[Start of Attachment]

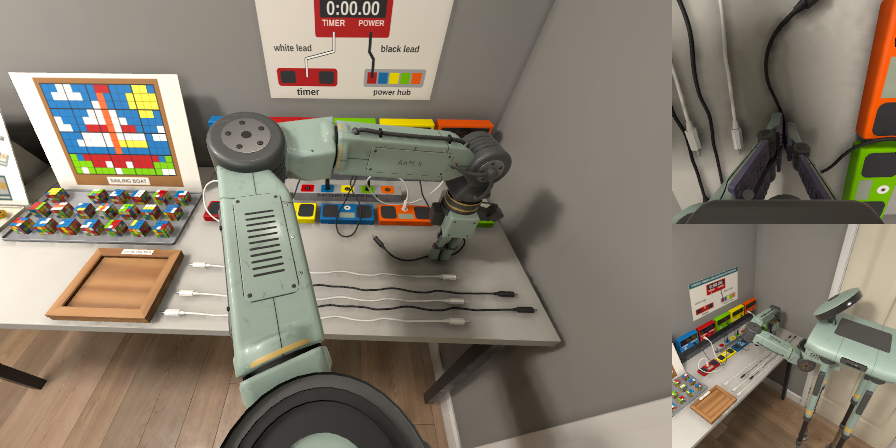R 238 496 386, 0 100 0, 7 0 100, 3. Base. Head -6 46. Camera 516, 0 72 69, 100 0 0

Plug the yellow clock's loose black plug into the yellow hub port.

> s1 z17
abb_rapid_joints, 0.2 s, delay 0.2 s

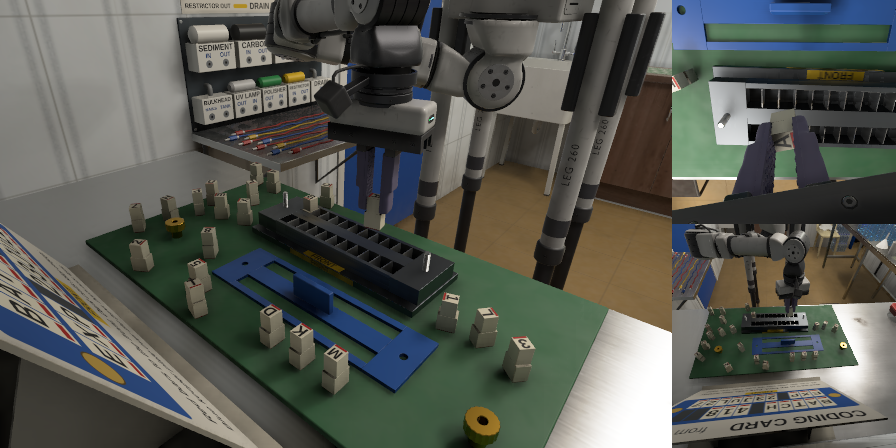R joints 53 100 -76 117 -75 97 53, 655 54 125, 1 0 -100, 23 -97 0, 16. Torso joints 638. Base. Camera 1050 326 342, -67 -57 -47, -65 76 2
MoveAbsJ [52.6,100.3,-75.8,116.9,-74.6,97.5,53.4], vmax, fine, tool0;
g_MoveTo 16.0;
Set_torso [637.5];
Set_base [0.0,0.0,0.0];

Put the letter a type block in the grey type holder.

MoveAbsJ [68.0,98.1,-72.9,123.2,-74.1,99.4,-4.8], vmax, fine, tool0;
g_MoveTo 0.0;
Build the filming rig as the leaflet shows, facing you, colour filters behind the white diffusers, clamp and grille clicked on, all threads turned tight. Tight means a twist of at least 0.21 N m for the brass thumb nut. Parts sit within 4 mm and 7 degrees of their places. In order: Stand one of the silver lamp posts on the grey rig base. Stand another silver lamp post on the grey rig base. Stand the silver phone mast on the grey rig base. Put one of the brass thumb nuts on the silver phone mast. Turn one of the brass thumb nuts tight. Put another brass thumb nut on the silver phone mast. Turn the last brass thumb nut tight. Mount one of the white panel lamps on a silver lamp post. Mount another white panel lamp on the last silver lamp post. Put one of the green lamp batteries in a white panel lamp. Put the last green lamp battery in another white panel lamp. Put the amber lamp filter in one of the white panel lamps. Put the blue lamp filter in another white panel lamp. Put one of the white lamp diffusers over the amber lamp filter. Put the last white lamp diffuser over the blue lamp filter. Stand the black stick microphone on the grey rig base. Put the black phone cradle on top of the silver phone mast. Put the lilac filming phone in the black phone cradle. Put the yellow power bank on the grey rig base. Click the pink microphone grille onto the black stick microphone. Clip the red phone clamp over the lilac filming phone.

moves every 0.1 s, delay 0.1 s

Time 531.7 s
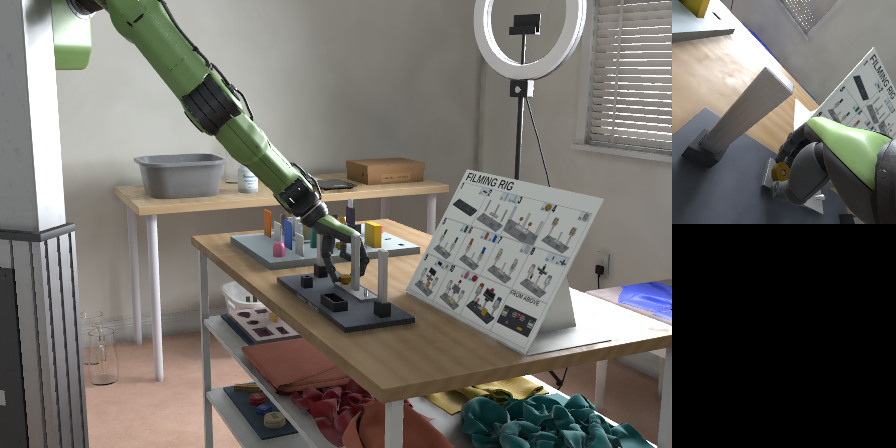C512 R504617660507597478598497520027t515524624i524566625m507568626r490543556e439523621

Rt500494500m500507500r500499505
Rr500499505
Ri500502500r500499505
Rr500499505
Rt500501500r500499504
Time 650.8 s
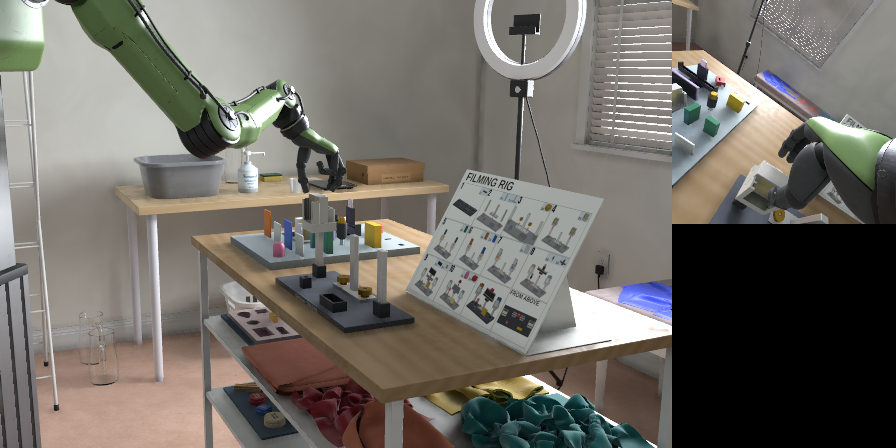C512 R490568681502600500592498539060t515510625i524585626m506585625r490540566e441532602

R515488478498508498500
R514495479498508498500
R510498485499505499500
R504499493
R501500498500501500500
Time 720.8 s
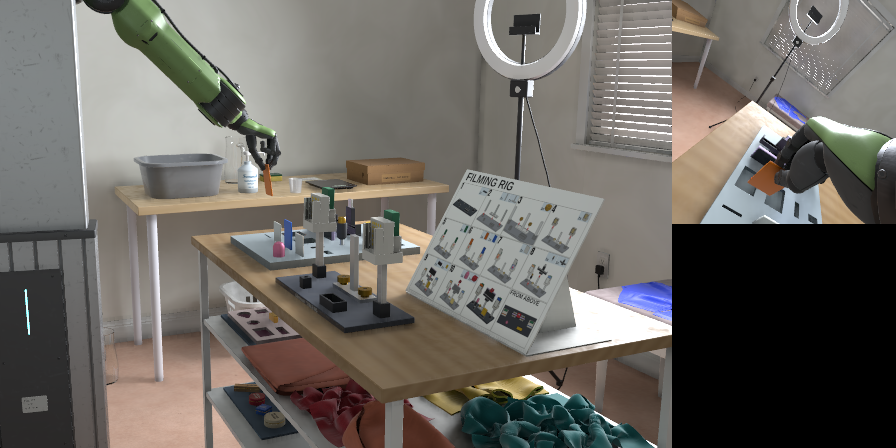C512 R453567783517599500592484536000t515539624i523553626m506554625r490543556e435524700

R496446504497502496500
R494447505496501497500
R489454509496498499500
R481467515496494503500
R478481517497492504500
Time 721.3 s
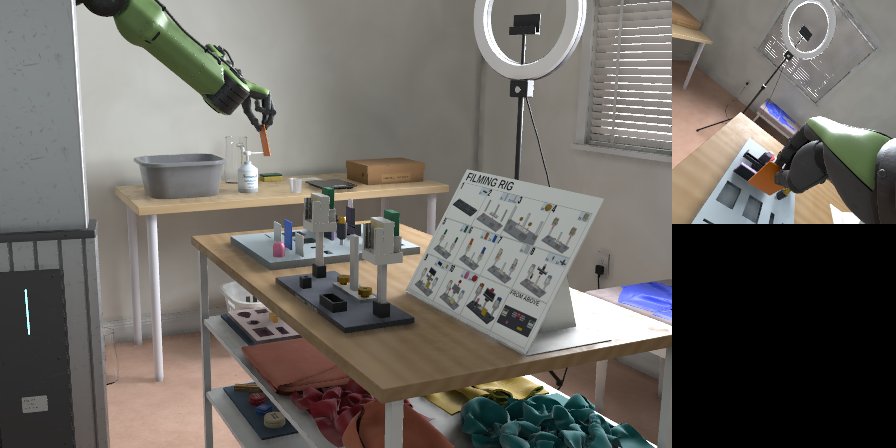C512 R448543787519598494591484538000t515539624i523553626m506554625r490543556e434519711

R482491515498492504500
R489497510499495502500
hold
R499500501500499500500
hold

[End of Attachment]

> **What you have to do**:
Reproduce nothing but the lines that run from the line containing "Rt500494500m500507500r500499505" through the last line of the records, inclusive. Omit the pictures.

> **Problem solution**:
Rt500494500m500507500r500499505
Rr500499505
Ri500502500r500499505
Rr500499505
Rt500501500r500499504
Time 650.8 s
C512 R490568681502600500592498539060t515510625i524585626m506585625r490540566e441532602

R515488478498508498500
R514495479498508498500
R510498485499505499500
R504499493
R501500498500501500500
Time 720.8 s
C512 R453567783517599500592484536000t515539624i523553626m506554625r490543556e435524700

R496446504497502496500
R494447505496501497500
R489454509496498499500
R481467515496494503500
R478481517497492504500
Time 721.3 s
C512 R448543787519598494591484538000t515539624i523553626m506554625r490543556e434519711

R482491515498492504500
R489497510499495502500
hold
R499500501500499500500
hold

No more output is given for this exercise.